Op-ed by Ellie Hollander and Bob Blancato, published in The Hill on January 20, 2024.
Most of us just wrapped up another holiday season, enjoying friends, family, festivities and time off. Yet, there was little to celebrate for too many older adults, as hunger takes no breaks. And unless Congress acts early in 2024, this hardship will continue.
As it stands now, 12 million older adults worry about having enough food, and one in three Meals on Wheels programs has a waitlist with seniors waiting an average of three months for vital meals. Funding levels are failing to keep pace with inflation and the increased demand of an ever-growing senior population. Congress must begin addressing senior hunger by recognizing the value of the Older Americans Act (OAA) Nutrition Program, the best-known example of which is Meals on Wheels. These community-based programs provide lifesaving services to seniors across the country, and the best way to support them is to fund the OAA adequately.
For more than 50 years, OAA nutrition programs have been the gold standard of a successful public-private partnership, having a positive impact on critical social drivers of health: adequate nutrition and social connection. These programs improve the lives of millions of older adults and allow them to remain independent in the comfort of their own homes and out of far more costly health care settings. These programs are an investment in health promotion and chronic illness management. They are an investment in alleviating social isolation and loneliness. And they are an investment in health care cost reduction. They can provide one year of home-delivered meals for roughly the same cost as ten days in a nursing home or one day in a hospital, saving taxpayer dollars on Medicare and Medicaid.
Congress recognized these programs’ value during the pandemic by passing four emergency bills that nearly doubled federal funding to quickly respond to a problem that existed before COVID-19 exacerbated it.
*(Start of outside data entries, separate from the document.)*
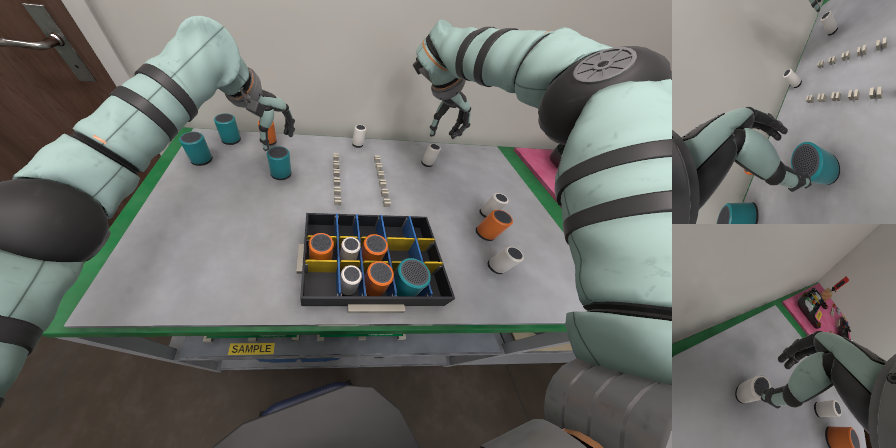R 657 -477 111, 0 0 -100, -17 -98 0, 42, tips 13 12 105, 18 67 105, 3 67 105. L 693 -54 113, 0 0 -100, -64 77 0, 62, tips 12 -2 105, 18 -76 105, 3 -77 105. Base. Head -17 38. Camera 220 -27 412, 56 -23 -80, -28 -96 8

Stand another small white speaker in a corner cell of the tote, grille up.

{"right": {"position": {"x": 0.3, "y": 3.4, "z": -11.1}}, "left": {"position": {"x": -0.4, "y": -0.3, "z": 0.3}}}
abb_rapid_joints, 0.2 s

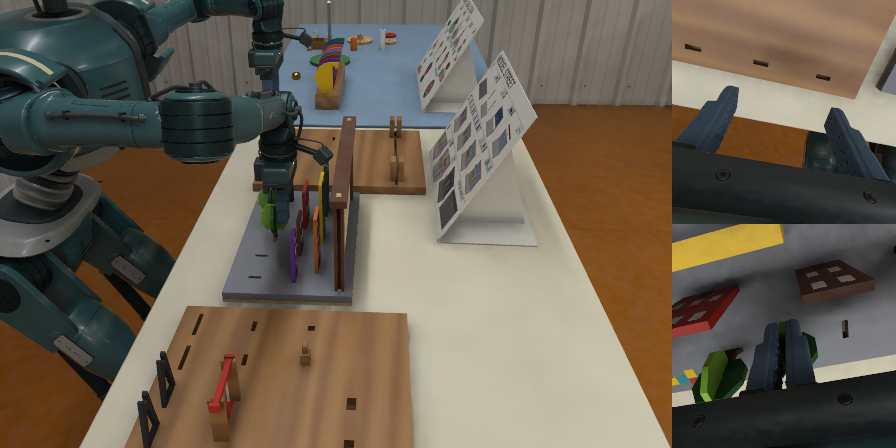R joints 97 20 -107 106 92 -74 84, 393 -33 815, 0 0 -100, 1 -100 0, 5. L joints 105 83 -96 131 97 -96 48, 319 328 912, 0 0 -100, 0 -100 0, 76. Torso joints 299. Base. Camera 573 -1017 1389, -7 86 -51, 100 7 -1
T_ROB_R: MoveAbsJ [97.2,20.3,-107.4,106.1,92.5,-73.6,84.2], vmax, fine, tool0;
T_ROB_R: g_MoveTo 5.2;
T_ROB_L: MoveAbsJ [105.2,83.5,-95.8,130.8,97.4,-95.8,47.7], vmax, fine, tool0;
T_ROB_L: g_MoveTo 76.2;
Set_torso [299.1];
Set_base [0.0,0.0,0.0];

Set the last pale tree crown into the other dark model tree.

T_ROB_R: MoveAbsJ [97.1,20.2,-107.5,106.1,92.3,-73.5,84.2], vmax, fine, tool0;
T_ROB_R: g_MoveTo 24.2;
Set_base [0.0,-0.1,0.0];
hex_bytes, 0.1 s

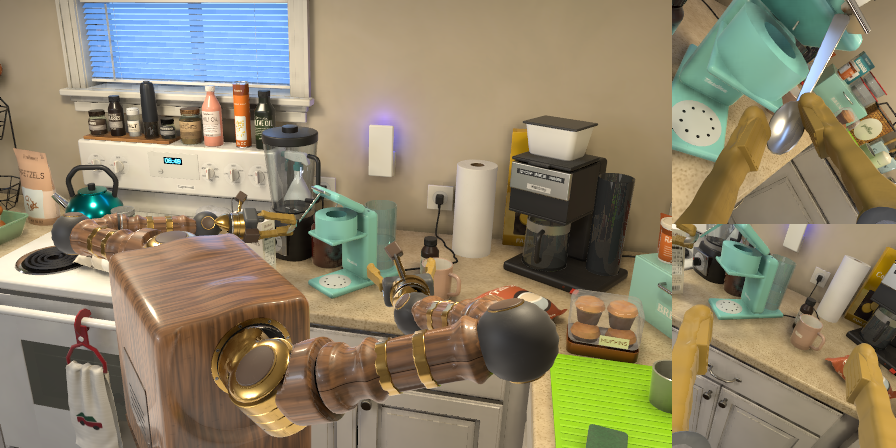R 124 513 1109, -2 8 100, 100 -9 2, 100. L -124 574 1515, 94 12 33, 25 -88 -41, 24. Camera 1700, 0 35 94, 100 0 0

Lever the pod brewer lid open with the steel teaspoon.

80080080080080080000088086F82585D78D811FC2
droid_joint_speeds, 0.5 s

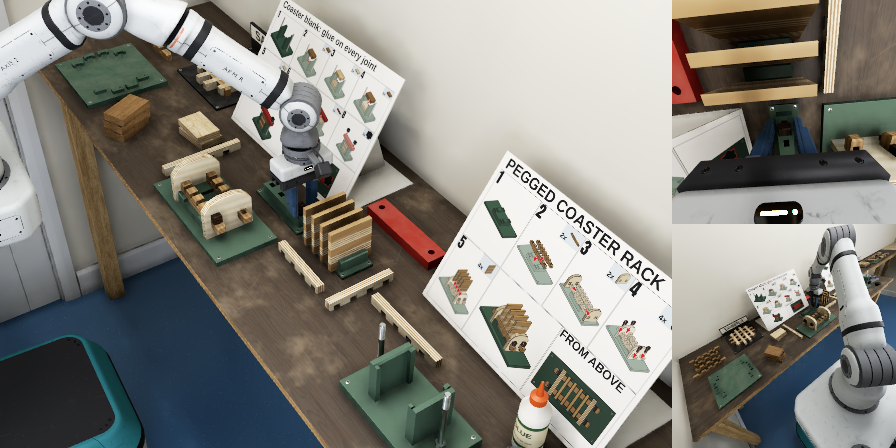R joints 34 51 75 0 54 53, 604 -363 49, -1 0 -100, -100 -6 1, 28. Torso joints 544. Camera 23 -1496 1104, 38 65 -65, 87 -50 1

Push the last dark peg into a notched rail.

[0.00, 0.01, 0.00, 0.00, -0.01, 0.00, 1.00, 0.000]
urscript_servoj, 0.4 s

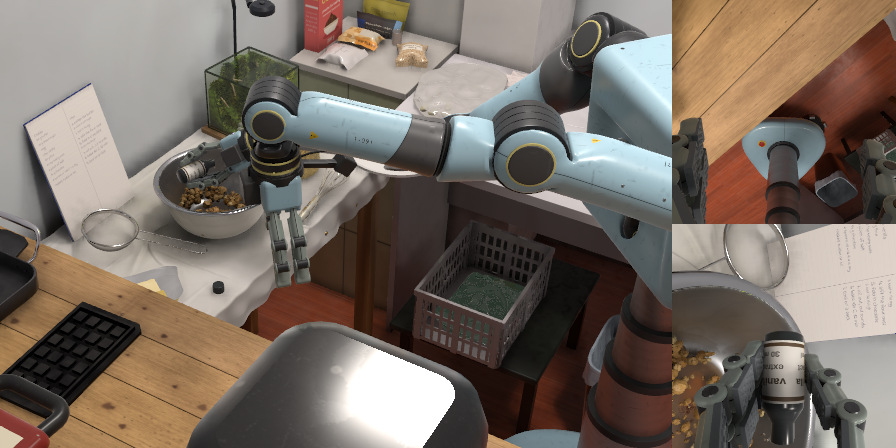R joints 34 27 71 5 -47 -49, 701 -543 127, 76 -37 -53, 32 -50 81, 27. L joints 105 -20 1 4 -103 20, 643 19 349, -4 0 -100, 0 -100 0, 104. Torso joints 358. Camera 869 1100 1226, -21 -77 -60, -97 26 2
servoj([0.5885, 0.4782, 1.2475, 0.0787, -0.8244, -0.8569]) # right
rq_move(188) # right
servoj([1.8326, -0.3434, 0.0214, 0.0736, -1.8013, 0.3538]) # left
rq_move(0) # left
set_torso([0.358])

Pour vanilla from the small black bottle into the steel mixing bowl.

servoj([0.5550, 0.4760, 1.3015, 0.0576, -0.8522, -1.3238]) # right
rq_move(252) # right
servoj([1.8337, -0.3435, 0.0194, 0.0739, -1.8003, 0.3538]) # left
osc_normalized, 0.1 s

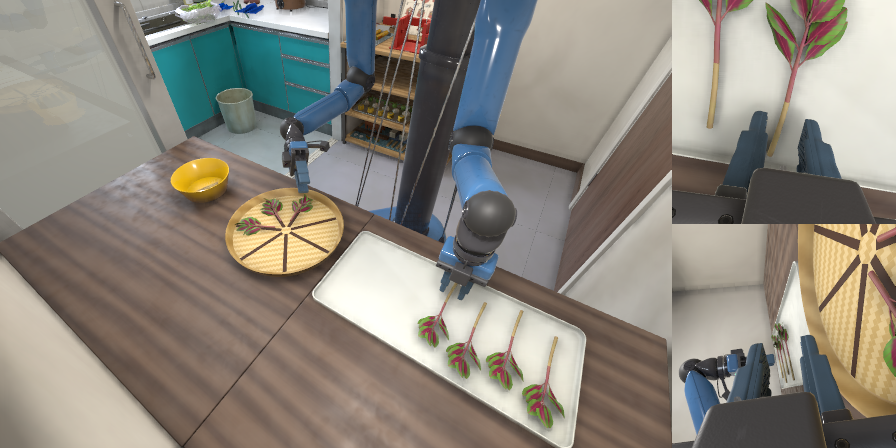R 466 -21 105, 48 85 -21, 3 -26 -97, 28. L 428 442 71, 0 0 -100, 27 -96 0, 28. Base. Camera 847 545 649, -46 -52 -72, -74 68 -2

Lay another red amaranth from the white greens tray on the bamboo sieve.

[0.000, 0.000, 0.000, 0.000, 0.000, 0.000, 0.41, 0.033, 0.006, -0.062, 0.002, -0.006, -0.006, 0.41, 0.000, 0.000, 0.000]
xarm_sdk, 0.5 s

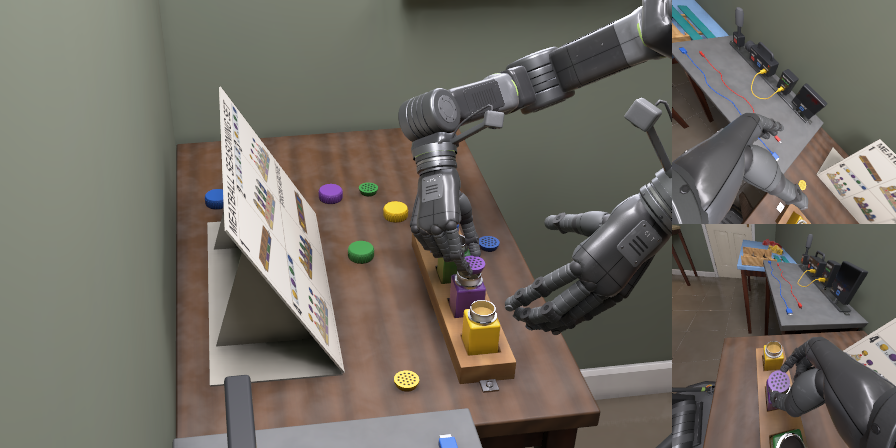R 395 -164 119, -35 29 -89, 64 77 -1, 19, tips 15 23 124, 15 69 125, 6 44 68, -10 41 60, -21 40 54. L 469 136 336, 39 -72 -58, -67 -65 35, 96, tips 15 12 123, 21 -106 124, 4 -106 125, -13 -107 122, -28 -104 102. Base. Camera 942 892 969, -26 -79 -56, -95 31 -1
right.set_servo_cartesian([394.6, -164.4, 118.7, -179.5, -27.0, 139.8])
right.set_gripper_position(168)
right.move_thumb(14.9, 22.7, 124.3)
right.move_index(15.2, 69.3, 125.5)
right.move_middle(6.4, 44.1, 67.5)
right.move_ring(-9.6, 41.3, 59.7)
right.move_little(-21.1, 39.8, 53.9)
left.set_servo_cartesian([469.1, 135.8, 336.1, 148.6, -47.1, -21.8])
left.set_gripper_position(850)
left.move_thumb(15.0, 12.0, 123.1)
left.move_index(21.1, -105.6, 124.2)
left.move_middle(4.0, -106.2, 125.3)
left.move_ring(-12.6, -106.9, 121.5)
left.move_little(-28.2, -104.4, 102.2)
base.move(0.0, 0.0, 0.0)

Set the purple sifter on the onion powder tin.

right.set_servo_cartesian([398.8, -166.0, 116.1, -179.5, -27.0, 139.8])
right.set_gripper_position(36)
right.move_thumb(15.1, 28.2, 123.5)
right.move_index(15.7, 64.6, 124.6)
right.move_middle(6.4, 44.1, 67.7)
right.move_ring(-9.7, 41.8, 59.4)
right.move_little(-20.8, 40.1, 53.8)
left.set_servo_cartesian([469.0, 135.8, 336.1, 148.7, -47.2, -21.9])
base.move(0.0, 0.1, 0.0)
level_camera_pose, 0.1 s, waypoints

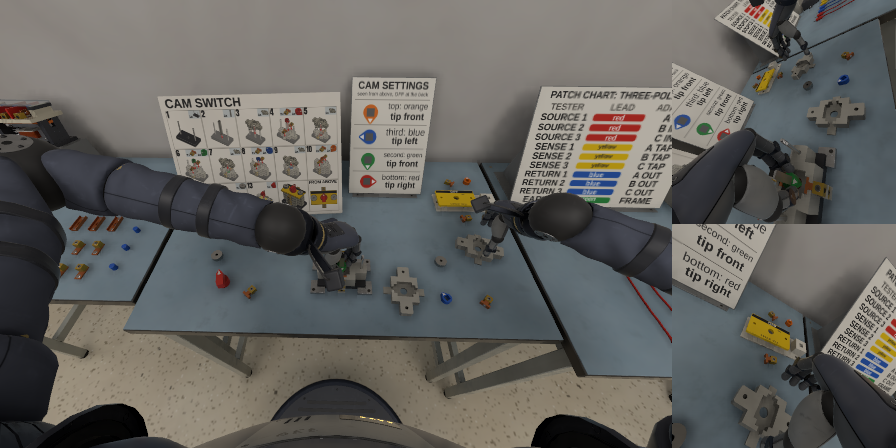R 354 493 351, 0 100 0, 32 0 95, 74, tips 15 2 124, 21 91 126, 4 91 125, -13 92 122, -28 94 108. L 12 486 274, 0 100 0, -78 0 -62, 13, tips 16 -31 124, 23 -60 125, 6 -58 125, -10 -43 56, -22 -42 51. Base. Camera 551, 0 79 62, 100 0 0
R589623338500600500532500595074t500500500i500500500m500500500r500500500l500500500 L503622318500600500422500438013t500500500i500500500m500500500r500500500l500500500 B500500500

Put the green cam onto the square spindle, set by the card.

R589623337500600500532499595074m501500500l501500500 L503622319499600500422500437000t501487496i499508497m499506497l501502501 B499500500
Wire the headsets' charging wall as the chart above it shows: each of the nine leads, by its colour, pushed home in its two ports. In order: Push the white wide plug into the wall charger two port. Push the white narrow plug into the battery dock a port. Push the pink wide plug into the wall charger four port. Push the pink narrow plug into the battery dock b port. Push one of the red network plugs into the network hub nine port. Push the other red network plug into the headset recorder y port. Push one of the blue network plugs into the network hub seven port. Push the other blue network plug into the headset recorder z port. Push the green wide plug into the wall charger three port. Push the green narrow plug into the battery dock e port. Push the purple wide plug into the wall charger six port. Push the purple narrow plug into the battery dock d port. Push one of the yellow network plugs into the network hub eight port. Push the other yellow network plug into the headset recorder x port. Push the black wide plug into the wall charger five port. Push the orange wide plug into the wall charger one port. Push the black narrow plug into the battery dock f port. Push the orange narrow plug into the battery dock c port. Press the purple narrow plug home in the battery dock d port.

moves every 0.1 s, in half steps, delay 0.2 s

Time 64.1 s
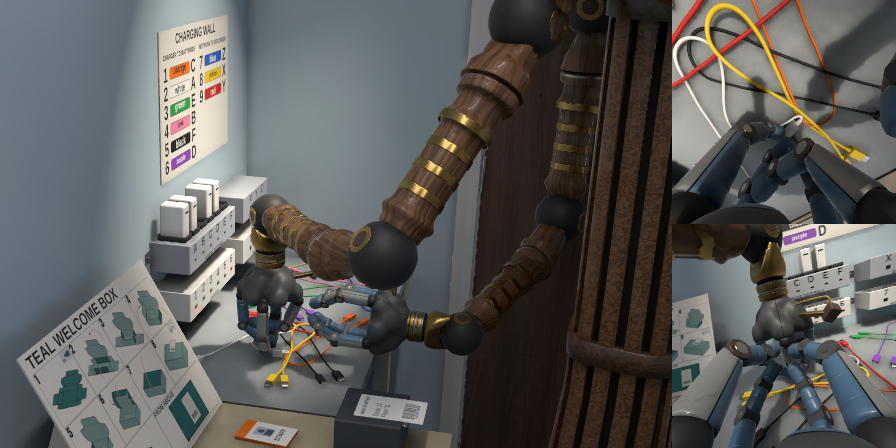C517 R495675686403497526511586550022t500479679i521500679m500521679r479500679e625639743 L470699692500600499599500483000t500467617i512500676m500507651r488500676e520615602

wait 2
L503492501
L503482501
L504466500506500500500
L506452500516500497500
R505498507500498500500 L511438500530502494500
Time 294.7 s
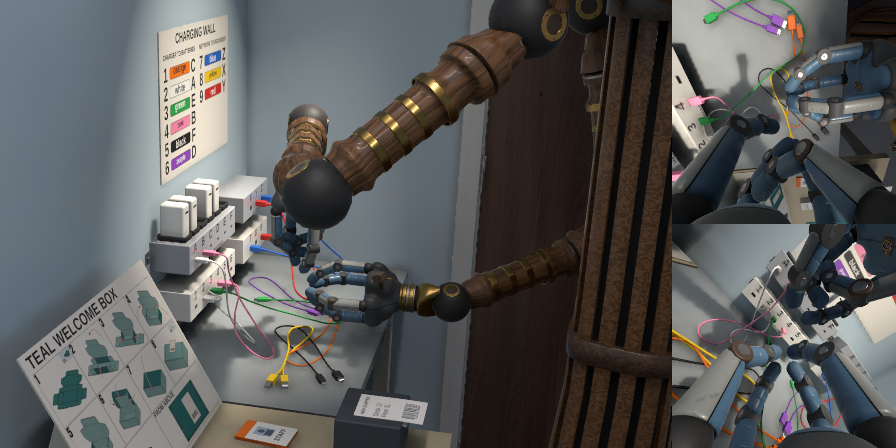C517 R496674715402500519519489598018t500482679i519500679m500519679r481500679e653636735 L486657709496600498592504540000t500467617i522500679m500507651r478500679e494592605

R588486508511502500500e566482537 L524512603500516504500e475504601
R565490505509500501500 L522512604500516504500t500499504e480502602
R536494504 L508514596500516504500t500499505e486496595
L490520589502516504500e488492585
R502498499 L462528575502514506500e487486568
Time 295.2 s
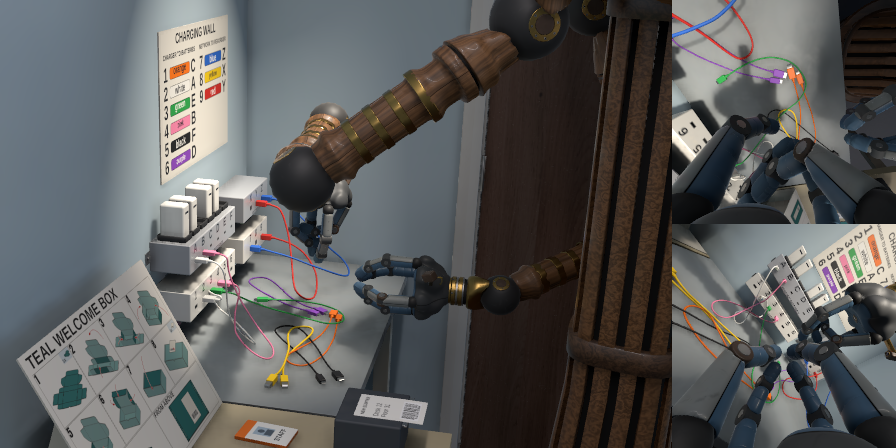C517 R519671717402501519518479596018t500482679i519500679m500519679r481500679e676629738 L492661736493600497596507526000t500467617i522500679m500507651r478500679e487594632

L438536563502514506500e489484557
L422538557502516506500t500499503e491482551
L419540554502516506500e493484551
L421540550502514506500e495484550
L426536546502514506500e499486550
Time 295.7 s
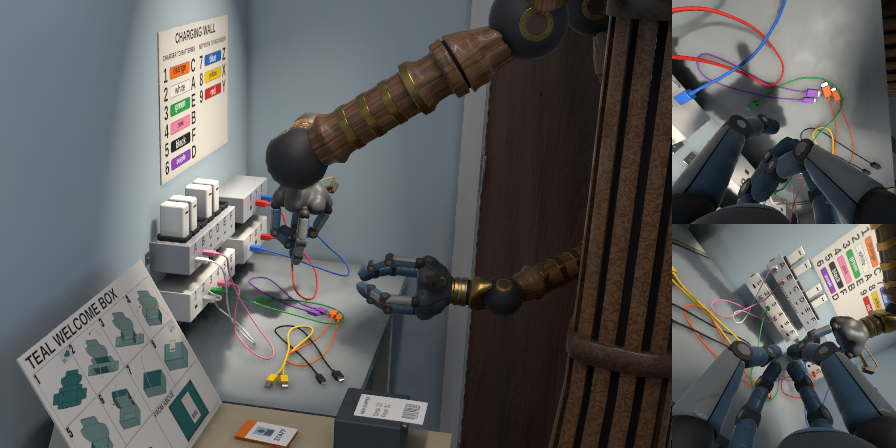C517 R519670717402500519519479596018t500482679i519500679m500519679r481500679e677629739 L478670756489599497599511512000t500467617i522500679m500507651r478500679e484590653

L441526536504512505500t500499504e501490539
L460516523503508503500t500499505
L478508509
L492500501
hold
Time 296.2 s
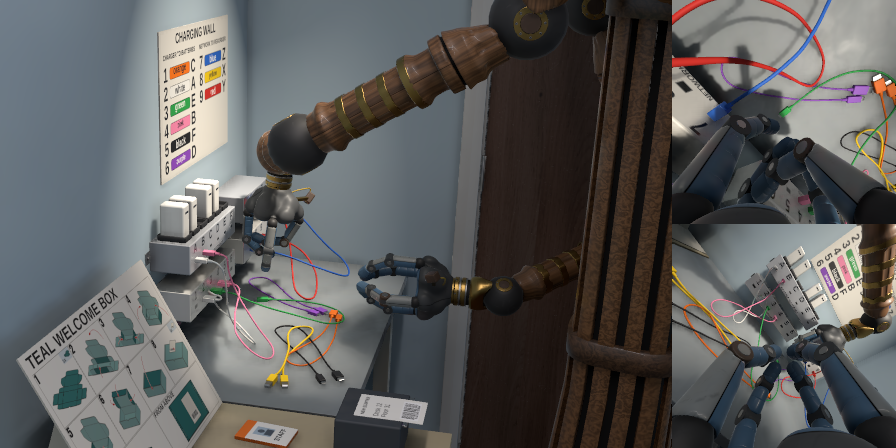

New data expected from the Administration for Community Living, the federal agency which runs the Older Americans Act, will demonstrate the dramatic increase in the number of seniors served due to pandemic funding. Even today, the number of seniors benefiting from programs like Meals on Wheels far exceeds pre-pandemic levels. However, emergency funding has dried up, and programs are struggling more than ever to make ends meet. In a recent survey, 97 percent of responding senior nutrition programs reported needing increased funding to keep up with inflation.
The reality is that the loss of the pandemic-era funding levels has led to a hunger cliff. Yet, it does not have to be this way. Our organizations are asking Congress for $1.284 billion in federal funding for the OAA Nutrition Program. We also urge the president to include the OAA Nutrition Program in any supplemental funding request. These essential programs and the seniors they serve face as serious an emergency as any other domestic program.
It is rare to have the opportunity to invest in programs that have withstood the test of time and continue to deliver on their initial promise. That’s why we make this appeal on behalf of the millions of older adults who rely on Meals on Wheels as a lifeline to prevent hunger and malnutrition. It’s time for senior hunger to take a holiday.
Ellie Hollander is president and CEO of Meals on Wheels America. Bob Blancato is the executive director of the National Association of Nutrition and Aging Services Programs.